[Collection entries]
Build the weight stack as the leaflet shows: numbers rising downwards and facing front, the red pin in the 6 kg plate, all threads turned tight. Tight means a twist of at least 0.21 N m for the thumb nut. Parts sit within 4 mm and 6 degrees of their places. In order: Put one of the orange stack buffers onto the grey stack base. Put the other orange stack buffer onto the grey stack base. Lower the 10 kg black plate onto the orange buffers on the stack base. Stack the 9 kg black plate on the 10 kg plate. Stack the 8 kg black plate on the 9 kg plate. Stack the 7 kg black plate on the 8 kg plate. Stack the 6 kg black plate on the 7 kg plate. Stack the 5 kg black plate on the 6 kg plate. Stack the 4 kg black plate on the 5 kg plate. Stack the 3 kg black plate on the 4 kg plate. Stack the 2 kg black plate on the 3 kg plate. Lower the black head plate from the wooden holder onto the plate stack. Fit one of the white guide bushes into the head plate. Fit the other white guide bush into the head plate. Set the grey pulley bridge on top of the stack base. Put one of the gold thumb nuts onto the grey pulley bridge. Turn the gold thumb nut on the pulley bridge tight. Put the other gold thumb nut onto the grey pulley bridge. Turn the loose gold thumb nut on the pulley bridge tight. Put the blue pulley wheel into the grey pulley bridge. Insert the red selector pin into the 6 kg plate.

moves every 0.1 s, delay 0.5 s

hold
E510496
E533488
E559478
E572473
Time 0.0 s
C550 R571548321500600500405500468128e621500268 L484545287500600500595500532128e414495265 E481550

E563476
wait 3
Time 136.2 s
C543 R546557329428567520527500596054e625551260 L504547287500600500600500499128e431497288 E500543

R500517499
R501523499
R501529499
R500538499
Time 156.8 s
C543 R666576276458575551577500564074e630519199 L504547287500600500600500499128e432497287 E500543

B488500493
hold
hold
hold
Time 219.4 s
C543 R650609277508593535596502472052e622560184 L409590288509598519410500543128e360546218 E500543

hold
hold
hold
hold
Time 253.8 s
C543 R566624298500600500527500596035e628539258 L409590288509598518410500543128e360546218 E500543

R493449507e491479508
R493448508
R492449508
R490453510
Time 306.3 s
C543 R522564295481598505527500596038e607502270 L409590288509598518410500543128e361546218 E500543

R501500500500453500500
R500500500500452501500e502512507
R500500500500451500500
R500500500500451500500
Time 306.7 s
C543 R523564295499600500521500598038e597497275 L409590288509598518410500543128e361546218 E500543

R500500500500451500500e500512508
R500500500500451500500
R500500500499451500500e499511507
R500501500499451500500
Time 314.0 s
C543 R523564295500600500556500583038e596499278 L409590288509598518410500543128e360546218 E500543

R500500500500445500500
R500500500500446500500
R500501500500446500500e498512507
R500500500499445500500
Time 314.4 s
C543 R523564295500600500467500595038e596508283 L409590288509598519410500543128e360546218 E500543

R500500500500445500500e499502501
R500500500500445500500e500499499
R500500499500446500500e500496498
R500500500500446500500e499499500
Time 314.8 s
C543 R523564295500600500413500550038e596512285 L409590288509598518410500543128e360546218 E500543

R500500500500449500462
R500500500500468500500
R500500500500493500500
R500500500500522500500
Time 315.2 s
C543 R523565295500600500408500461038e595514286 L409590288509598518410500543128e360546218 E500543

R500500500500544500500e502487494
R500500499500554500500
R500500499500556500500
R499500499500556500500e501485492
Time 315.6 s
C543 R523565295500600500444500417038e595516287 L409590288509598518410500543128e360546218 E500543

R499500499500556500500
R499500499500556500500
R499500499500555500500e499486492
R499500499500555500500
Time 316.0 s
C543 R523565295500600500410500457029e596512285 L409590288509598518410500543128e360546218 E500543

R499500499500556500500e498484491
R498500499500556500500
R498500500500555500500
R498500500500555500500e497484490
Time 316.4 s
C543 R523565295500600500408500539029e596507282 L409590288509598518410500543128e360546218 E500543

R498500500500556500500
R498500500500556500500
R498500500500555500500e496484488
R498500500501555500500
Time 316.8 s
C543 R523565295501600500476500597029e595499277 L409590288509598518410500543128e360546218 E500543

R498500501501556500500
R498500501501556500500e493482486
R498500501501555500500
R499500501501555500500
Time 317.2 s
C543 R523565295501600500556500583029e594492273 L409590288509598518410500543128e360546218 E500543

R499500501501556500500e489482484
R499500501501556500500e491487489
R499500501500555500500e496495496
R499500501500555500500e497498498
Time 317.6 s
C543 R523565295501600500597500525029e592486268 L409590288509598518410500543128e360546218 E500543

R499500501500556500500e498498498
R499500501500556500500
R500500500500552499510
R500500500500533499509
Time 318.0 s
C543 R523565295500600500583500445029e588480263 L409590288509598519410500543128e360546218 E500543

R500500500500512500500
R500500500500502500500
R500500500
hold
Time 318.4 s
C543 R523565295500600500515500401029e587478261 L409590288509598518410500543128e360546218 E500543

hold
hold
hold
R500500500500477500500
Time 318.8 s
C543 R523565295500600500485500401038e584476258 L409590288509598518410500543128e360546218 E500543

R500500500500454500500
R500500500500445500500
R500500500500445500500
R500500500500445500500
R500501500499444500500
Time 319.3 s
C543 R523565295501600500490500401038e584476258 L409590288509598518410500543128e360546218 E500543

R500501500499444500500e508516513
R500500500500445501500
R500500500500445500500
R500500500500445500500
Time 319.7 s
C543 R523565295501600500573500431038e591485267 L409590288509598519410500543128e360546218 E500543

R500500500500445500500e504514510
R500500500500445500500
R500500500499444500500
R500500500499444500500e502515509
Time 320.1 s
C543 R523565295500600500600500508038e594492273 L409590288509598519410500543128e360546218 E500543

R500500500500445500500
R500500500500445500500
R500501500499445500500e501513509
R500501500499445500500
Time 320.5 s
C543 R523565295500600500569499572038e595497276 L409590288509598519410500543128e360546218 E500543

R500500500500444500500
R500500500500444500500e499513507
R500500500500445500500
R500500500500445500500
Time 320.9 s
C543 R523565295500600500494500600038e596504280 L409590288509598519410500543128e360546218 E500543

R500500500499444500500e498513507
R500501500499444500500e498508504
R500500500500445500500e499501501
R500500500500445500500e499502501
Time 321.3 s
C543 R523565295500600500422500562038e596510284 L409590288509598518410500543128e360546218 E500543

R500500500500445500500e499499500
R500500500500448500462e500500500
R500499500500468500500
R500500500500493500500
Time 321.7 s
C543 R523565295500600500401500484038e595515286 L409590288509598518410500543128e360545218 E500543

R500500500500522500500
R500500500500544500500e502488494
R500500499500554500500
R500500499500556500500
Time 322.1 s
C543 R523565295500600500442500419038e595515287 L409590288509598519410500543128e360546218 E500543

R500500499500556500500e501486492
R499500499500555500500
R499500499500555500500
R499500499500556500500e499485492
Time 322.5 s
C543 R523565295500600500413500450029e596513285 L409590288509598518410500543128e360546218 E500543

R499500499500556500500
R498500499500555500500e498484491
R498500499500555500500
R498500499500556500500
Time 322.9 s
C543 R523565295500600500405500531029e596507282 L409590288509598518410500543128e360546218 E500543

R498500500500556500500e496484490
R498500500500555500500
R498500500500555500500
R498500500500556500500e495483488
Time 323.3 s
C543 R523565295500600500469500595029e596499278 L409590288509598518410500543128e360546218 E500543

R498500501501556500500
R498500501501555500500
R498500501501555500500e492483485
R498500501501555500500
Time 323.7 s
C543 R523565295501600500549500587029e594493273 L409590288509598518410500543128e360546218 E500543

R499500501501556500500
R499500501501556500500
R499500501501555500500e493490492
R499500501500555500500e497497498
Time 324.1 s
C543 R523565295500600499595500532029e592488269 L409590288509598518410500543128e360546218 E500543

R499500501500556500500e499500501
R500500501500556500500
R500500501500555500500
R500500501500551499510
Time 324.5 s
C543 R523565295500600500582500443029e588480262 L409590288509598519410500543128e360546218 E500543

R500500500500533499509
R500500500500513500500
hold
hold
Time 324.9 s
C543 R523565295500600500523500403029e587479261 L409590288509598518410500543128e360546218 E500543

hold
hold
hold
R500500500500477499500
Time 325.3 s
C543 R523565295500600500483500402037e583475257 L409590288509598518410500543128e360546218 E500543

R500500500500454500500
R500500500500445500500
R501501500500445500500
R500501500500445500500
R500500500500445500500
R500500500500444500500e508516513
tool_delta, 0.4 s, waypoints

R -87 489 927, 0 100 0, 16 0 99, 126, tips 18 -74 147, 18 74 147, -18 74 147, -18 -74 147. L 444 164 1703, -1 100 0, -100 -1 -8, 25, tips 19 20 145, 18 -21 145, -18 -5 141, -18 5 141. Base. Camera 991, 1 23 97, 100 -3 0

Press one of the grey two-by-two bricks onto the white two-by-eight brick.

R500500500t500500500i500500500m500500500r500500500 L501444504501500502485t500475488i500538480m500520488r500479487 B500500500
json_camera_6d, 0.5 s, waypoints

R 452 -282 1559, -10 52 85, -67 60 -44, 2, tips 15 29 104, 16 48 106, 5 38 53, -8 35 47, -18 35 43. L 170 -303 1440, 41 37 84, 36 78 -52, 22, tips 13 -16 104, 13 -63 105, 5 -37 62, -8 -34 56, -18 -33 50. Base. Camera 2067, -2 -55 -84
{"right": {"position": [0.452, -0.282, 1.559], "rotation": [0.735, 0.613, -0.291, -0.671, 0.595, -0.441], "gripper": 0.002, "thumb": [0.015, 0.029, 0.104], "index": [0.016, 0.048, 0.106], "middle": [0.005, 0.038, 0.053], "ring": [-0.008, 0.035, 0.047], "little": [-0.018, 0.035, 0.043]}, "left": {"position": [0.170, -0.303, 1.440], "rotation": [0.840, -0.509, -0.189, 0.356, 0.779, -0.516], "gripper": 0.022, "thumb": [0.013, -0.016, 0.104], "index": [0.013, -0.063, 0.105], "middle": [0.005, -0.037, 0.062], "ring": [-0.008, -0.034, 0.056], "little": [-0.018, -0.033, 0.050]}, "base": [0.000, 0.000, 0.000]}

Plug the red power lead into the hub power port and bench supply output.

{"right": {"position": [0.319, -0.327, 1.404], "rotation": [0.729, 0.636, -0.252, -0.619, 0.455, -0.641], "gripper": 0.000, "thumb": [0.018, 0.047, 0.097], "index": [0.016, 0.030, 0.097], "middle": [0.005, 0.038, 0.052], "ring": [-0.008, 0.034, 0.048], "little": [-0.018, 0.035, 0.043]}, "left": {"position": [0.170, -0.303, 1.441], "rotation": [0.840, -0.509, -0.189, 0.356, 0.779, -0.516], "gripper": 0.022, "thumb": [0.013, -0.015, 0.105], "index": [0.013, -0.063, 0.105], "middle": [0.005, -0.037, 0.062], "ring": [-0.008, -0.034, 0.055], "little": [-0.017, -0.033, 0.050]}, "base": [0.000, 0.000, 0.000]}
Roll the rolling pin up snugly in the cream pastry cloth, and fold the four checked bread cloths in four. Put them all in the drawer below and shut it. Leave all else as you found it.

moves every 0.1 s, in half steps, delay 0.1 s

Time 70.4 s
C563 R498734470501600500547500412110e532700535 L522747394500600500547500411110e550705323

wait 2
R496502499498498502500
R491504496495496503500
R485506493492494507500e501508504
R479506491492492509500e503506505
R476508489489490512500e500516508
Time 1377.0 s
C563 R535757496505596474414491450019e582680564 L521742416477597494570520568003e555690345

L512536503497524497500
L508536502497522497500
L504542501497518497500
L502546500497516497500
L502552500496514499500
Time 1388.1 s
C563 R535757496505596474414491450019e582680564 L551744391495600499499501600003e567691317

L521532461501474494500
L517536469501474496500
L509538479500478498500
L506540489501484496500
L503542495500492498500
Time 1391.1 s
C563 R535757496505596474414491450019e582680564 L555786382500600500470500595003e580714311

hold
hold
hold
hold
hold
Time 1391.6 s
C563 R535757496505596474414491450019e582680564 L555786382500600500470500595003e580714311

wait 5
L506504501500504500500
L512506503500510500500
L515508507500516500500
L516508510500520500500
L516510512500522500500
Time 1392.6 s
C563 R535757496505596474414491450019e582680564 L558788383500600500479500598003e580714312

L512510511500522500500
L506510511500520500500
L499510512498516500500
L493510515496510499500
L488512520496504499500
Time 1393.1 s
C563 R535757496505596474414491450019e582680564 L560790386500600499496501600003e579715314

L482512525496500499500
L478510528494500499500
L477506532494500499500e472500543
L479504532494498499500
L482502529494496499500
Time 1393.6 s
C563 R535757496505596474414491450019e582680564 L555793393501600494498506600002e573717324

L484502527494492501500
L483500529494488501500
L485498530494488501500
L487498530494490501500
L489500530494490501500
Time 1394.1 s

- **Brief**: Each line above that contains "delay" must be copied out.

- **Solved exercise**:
moves every 0.1 s, delay 0.5 s
moves every 0.1 s, in half steps, delay 0.1 s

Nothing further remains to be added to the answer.